At the quantum level, entanglement arises from the behaviour of physical information when a quantum system interacts with its environment (which is the population of quantum systems that quantum system is interacting with). Potential quantum interactions create information exchanges that create correlations. Correlations lead to information becoming unavailable—information entropy. The generation of correlations and information becoming unavailable to the “observed” system is the cause of entanglement. The environment in effect acts as the observer for a successfully decohering quantum fluctuation.
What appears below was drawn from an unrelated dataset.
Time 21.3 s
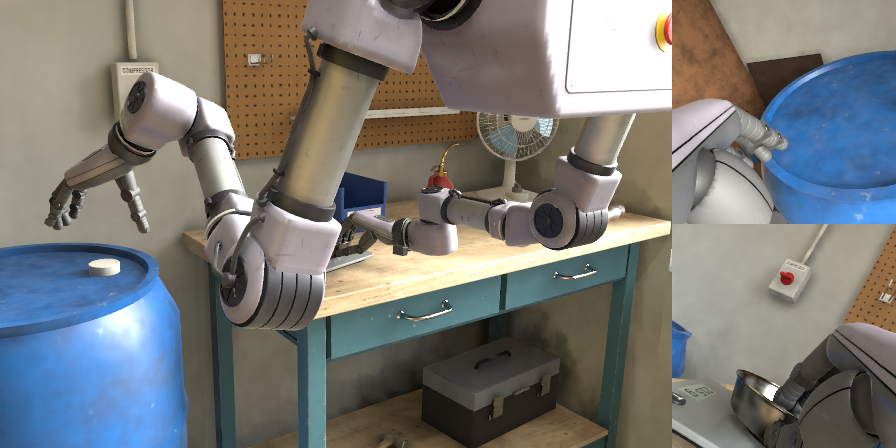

At the classical level these behaviors emerge as the relationship between system information in the form of the Shannon measure of information “*H*” and the free energy (exergy; “*B*”) required to bring the system into equilibrium with its environment, in relation to environmental energy density (ambient temperature) “*T*_{0}”:

$H=B/{T}_{0}$ (5)

This relationship defines the work potential (the energy available to do work) of a system but also defines how thermodynamic change is brought about in a system and what thermodynamic information is for our universe [5] - [10]. When exergy (free energy) is consumed it cannot be destroyed (violation of first law of thermodynamics). Consumption of exergy is a redistribution (dispersal) of energy with some energy-information becoming unavailable for work (entropy) in the process of state change. Thermodynamic information is the difference—the distance—between the system energy structure and its environment. Change is relative (difference) in terms of system physical information and is brought about by work (consumption of free energy). Physical information describes the distinguish ability of a system from its environment for open interacting systems (or from the energy structure of its previous state, for an isolated internally changing system). A system is indistinguishable from its environment when it is at equilibrium with its environment.
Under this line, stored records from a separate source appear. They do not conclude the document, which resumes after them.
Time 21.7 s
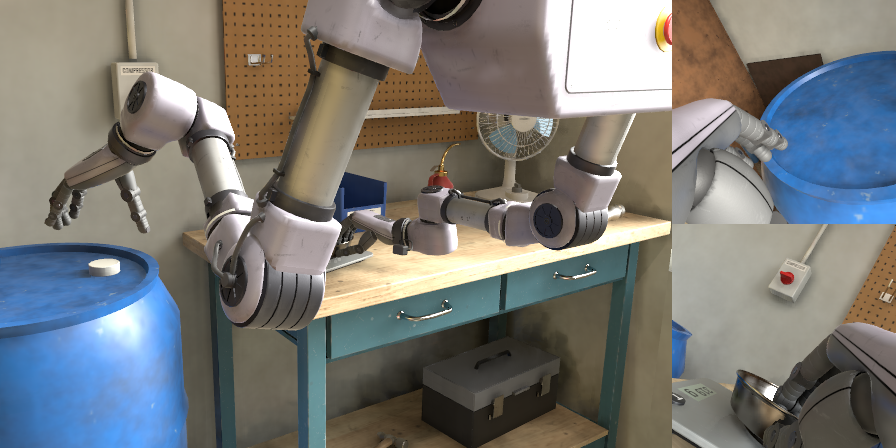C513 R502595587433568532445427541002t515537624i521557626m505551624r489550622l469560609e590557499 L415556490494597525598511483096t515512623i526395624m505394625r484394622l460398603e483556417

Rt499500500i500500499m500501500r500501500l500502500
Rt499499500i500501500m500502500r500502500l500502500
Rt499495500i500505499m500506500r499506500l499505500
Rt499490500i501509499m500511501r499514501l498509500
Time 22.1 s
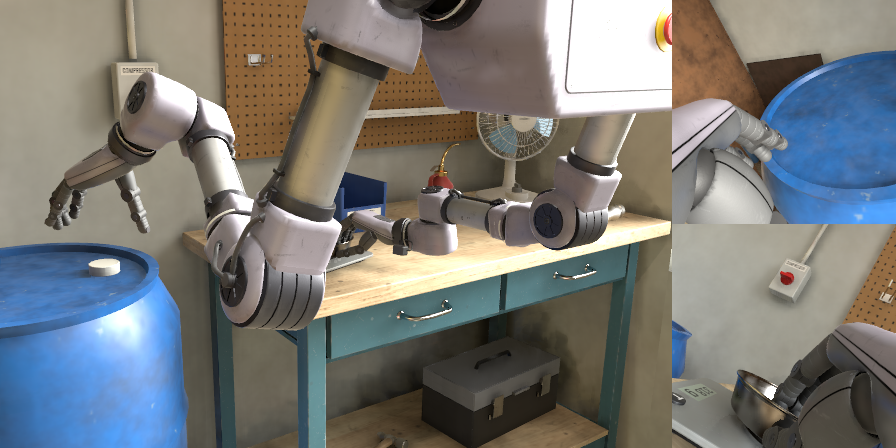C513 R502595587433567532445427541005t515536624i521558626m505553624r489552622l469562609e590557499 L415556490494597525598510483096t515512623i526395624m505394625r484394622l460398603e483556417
An explanation for how quantum system states emerge (decohere) into objective physical reality has been provided by the work of Zurek. Any one quantum fluctuation towards a potential systems state change is one of many possible redistributions of energy to do the work required to effect a change of state that can successfully decohere. The mechanism by which the energy redistributed by a quantum system achieves decoherence is quantum Darwinism [1] [7]. In quantum Darwinism, the potential states that actually emerge from the range of possible states are termed pointer states. Quantum states which are not pointer states interact with the environment but decohere into mixtures.

A pointer state interaction is one that is information-conservative and results in least information loss (least quantum entropy generation) for the system interacting with the environment during system change of state. Sufficient mutual information needs to be generated between the quantum state change and interaction with the fraction of the environment being observed for a quantum state to decohere. Pointer states interacting with enough of the environmental sub-systems of their environment maximize their redundancy through the number of imprints (correlations) they generate in that environment. The system decoherence entropy is equivalent to the classically accessible information for the state change. To simplify the understanding of this mechanism, one may view pointer states as the changes of state most aligned with the environment and the system’s mode of interaction with it.

Hartle and Hawking [3] presented their specification of the quantum mechanical states of the universe as in terms of its Schrodinger wavefunction:

$i\text{d}\psi /\text{d}t=\mathcal{H}\psi $ (6)

The Schrodinger equation describes the evolution (over time) of the energy represented by the Hamiltonian energy operatorin a quantum system as a wave function *ψ*. Zurek’s derivation of Born’s rule [8] from quantum Darwinism validates Born’s original intuition that the amplitude of Schrodinger’s wavefunction *ψ *was related to probability. On a physical information basis, the Schrodinger Hamiltonian can be interpreted as a statistical ensemble of energy microstates, to which Shannon uncertainty applies on a purely probabilistic basis as described by Ben Naim [4] *but with behaviour subject to the physics of energy*. The distinction is important because interferences can arise in quantum systems that would not arise in classical statistical mechanics [9] [10] In addition quantum Darwinism shows the importance of a quantum system’s behaviour relative to its environment.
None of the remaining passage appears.